What is Mindfulness?
The term mindfulness refers to practices that enhance a greater awareness of our mind by focusing on our thoughts, sensations, environment, and thus our overall well-being. This practice has become popularized through recent trends and growing interests for meditation. Research has shown effectiveness for the consistent practice of mindfulness in stress reduction and symptoms of anxiety and other mood disorders to positively impact mental health.1
Mindfulness and Intuitive Eating
The practice and concept of mindfulness tie well into all aspects of our well-being: mental, emotional, and physical. It is no surprise, then, that mindfulness greatly impacts the health of our bodies.
Intuitive eating is essentially the practice of mindfulness in our eating behaviors. While it sounds simple in theory, it is a challenge to incorporate into a daily habit for most of us. As a graduate student with a busy schedule, I oftentimes find myself eating foods out of an emotional response (usually stress) or in a hurry. If I am interacting with people during my meal times or engaging in another activity such as watching a video, my attention is diverted from the experience of consuming the food in front of me. Quite frankly, I have developed a habit of using food as a coping mechanism for comfort in times of high stress or sadness. The psychology of people’s relationships with foods become very complex, and just like me, each person has their own history and on-going journey with foods.
Why Practice Mindful Eating
Research supports the idea that structured dieting does not aid in weight-loss or maintenance in the long-term.2 Fad diets are appealing as our culture prizes fast and dramatic results, idolizing an unattainable standard of beauty and body type as portrayed in media outlets. More so, diets harbor an environment for a negative or unhealthy relationship with food and may cause mental distress or disordered eating patterns.
When mindfulness was incorporated into obesity interventions, there has been statistically significant decreases in weight, binge eating, overeating, perceived stress, anxiety, and depressive symptoms to name a few.3,4 Practicing mindfulness and intuitive eating could have physical and psychological benefits, as well.
Steps to Practice Intuitive Eating
Some basic guidelines to mindfulness and intuitive eating include removing all distractions and concentrating on your body before, during, and after you eat. For instance, taking smaller bites and chewing slowly while taking note of satiety, hunger or fullness cues.2
You may ask yourself questions such as:
- How does this food taste?
- Why am I eating this food?
- Do I know what is in my food?
- Am I eating food that will help nourish my body?

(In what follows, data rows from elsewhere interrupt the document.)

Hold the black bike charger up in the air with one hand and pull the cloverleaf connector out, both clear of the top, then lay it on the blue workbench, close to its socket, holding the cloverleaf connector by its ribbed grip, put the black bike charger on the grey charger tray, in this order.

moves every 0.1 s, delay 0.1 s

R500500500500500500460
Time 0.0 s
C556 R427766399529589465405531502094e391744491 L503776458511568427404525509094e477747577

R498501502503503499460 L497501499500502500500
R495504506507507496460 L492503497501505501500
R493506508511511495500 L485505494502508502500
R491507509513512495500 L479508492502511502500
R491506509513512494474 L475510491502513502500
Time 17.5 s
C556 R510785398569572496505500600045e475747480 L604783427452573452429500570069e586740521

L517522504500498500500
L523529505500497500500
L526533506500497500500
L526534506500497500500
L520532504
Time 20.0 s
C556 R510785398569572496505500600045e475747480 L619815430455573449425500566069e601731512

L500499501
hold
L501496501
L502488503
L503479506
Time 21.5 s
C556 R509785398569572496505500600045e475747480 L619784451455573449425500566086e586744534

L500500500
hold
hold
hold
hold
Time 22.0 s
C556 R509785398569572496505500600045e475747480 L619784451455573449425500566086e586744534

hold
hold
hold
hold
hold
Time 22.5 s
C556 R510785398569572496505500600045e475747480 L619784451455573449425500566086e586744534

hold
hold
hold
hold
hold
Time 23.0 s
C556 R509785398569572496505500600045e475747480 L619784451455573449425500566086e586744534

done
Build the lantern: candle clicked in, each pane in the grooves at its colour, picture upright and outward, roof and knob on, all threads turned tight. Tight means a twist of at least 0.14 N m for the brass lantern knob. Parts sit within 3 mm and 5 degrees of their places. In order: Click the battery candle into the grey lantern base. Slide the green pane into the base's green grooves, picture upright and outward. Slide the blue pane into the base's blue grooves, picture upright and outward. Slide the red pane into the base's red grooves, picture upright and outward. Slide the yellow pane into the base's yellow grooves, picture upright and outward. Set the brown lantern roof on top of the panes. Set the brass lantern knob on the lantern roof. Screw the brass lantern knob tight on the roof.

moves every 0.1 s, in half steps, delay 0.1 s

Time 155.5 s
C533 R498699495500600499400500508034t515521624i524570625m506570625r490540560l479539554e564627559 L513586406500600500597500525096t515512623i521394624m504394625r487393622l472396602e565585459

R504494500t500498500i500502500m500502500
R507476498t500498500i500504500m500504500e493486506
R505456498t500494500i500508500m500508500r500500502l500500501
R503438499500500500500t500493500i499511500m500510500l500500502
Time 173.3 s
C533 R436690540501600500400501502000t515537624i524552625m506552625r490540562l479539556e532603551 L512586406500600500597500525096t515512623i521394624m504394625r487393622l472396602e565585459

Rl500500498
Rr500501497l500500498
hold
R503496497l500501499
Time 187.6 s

- Am I eating out of an emotional response or boredom?
The Center for Mindful Eating website has created an elaborate guideline if you are interested in learning more.5
Teaching Your Kids
So, I’ve convinced you to practice mindful eating, but what about the well-being of your kids? Teaching children to practice mindful eating could be challenging, even more than adults. Research also shows benefits for mindfulness interventions on youth and adolescents such as improved attitudes and behaviors related to food and decreased metabolic risk factors for Type 2 Diabetes.6 It can be vital to teach your kids at a young age how to have a healthier attitude towards foods and habits that allow them to be more mindful of what they are putting into their growing bodies, as these practices may carry over to adulthood.
The Super Kids Nutrition website gives some useful tips for parents to teach their kids mindful eating.7 Most of these tips involve setting a good example of mindful eating habits as parents to your children and allowing kids to have a level of responsibility and freedom in meal times such as choosing how much to eat and being a part of the meal preparation.
Whether it be for yourself or your family, it is never too late to incorporate mindfulness and intuitive eating habits as a part of a healthy lifestyle for your overall well-being.
- Hofmann SG, Sawyer AT, Witt AA, Oh D. The Effect Of Mindfulness-Based Therapy On Anxiety And Depression: A Meta-Analytic Review. J Consult Clin Psychol. 2010;78(2):169-183.
- Mathieu J. What Should You Know About Mindful And Intuitive Eating? Journal Of The American Dietetic Association. 2009;109(12):1982.
- Dalen J, Smith BW, Shelley BM, Sloan AL, Leahigh L, Begay D. Pilot Study: Mindful Eating And Living (MEAL): Weight, Eating Behavior, And Psychological Outcomes Associated With A Mindfulness-Based Intervention For People With Obesity. Complementary Therapies In Medicine. 2010;18(6):260-264.
- Smith BW, Shelley B, Leahigh L, Vanleit B. A Preliminary Study Of The Effects Of A Modified Mindfulness Intervention On Binge Eating. Http://Dxdoiorg/101177/1533210106297217. 2016.
- The Center For Mindful Eating – Principles Of Mindful Eating. 2018; Https://Www.Thecenterformindfuleating.Org/Principles-Mindful-Eating/.
- Pivarunas B, Kelly NR, Pickworth CK, Et Al. Mindfulness And Eating Behavior In Adolescent Girls At Risk For Type 2 Diabetes. Int J Eat Disord. 2015;48(6):563-569.
- Angeles UIL. Top Ten Mindful Eating Steps To Teach Kids. Superkids Nutrition. 2017.